- Thulasendrapuram Location in Tamil Nadu, India
- Coordinates: 10°35′51″N 79°27′10″E﻿ / ﻿10.5976093°N 79.4527823°E
- Country: India
- State: Tamil Nadu
- District: Tiruvarur

Languages
- • Official: Tamil
- Time zone: UTC+5:30 (IST)
- PIN: 614 020

= Thulasendrapuram =

Thulasendrapuram is a village in Tiruvarur district, Tamil Nadu, India. It is about 7 km from Mannargudi and 300 km from the state capital Chennai. In 2020, its population was approximately 350.

==Relationship to Kamala Harris==
Thulasendrapuram was the home of P. V. Gopalan, an Indian career civil servant who was the maternal grandfather of Kamala Harris, the 49th Vice President of the United States. In 2014, when Harris served as the Attorney General of California, she donated ₹5 thousand to the village's temple dedicated to the deity Sastha, and her name was engraved on the temple's list of donors.
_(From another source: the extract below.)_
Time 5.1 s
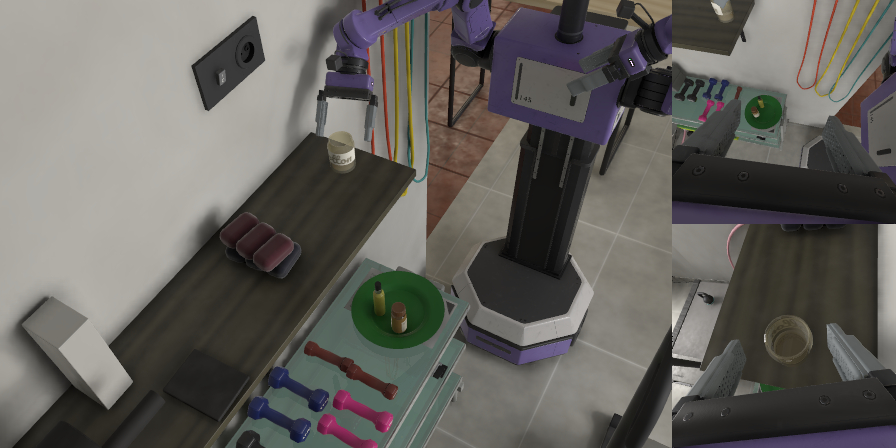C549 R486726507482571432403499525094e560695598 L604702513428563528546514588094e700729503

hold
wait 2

Harris gained fame in the village when she was elected as the Vice President of the United States in 2020, and the people of Thulasendrapuram celebrated her victory with a communal feast, firecrackers, and prayers.

When Harris began her presidential campaign in the 2024 United States presidential election, residents installed a large banner depicting her outside of the village's main Hindu temple. Prior to the election, locals rallied and prayed to Aiyanar for her victory.

Harris has never visited Thulasendrapuram, and does not have any immediate family living there. Despite this, she is especially popular among the women of the village, who commonly refer to her as "sister" or "mother" as a sign of respect. Arulmozhi Sudhakar, a politician of Thulasendrapuram, described Harris as "a daughter of the land".